Why Is On-Page SEO Essential?

Page elements are the primary points of connection between you and your users.

Improving them helps improve their experience.

It also tells search engines more about your pages.

Well-optimized on-page SEO can help improve page rankings and thus increase traffic.

In addition to improving rankings, these page changes help you to hold a user’s attention and more accurately target their queries, making your traffic more meaningful.

How To Do On-Page SEO Tasks

On-page SEO can include a variety of tasks that you’ll need to perform on many different elements.

They can be easy to miss, so make sure you have a thorough checklist and documentation about how to update each element.

In this article, we will give you insights into what to check for in your on-page SEO strategy and how to better target your keywords.

We’ll also show you a great tool that can help.

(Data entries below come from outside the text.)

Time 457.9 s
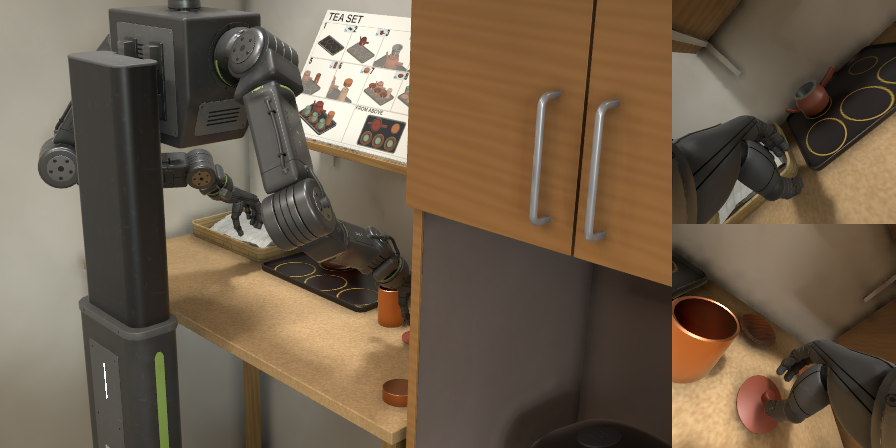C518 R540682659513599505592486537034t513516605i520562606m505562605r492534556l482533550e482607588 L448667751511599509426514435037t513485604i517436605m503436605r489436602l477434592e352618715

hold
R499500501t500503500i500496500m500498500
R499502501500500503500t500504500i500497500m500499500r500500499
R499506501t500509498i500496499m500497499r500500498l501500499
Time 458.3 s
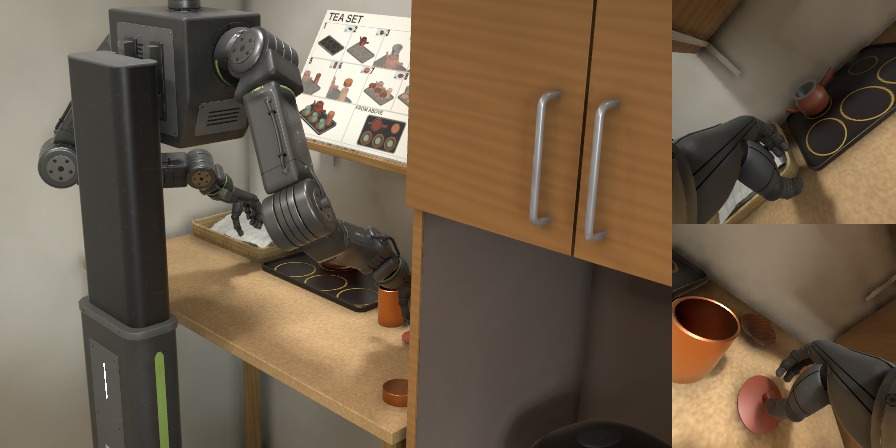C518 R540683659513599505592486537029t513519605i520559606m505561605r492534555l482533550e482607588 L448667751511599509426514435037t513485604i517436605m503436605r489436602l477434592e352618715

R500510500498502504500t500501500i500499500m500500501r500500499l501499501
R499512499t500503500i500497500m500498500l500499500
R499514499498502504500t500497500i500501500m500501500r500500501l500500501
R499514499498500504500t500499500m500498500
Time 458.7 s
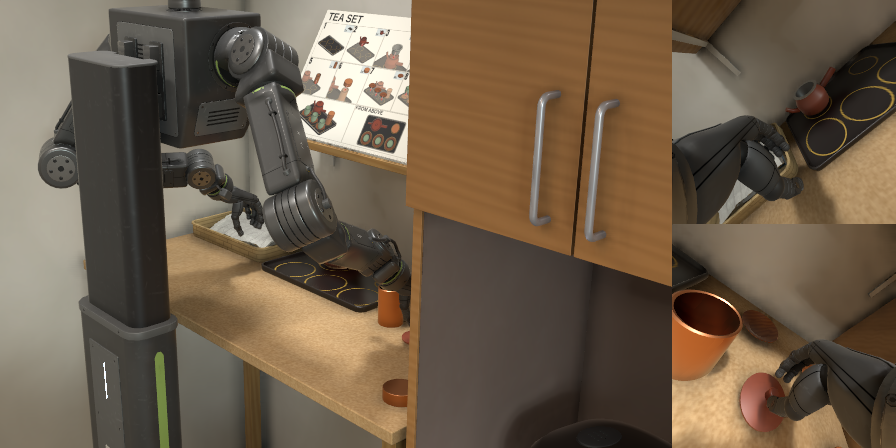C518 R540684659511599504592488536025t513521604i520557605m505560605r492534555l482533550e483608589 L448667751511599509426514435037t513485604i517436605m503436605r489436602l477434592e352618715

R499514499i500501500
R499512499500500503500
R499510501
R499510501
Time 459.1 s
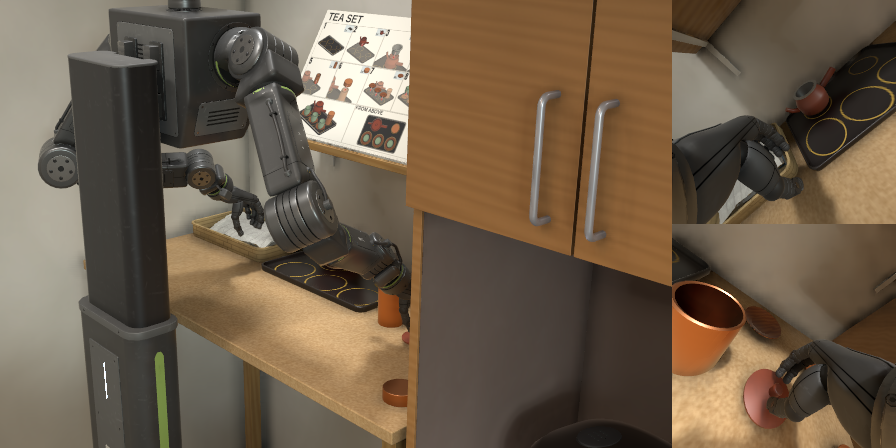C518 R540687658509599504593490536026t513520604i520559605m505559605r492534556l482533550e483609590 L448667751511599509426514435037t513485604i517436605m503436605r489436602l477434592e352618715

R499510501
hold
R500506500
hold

Because there’s so much to check, an automated tool can be extremely helpful.

Task 1: Run An SEO Audit

The first step for performing on-page SEO is to run an audit.

There are almost 100 elements to check, and some are more important than others.

Step 1: Check Elements That Impact SEO

For landing pages, some of the most important factors are:

  • Title.
  • Descriptions.
  • Keyword density of your primary keywords.

Other checks include:

  • Heading structure.
  • URL.
  • Favicon.
  • And so on.

Checking each element individually may take a long time, and it can be difficult to identify errors and fixes.

This is why automated tools are so helpful.

Step 2: Discover Errors & Choose Their Priority

After you uncover changes that will boost your optimization scores, it’s time to decide what to change first.

The weight of each parameter is defined by its effect on your page’s ability to rank on SERPs.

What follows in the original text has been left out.